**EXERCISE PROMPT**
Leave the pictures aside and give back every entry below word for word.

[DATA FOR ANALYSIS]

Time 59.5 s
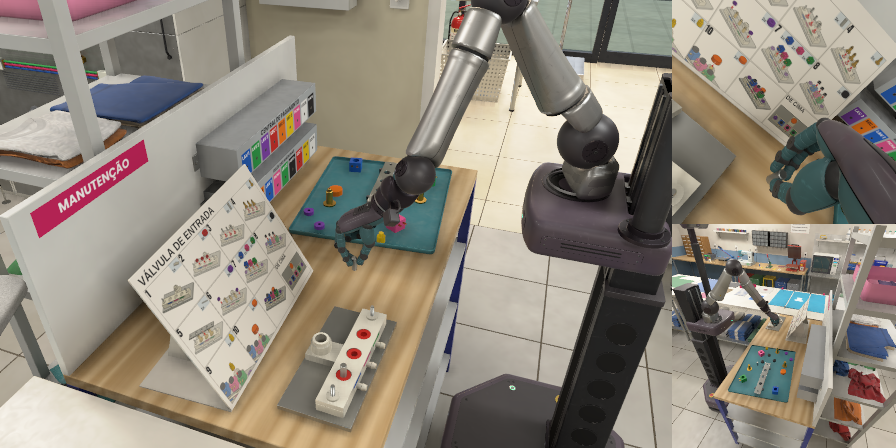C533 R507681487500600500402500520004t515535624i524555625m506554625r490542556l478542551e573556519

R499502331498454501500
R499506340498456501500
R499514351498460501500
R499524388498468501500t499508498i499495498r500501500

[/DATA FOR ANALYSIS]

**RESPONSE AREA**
Time 59.5 s
C533 R507681487500600500402500520004t515535624i524555625m506554625r490542556l478542551e573556519

R499502331498454501500
R499506340498456501500
R499514351498460501500
R499524388498468501500t499508498i499495498r500501500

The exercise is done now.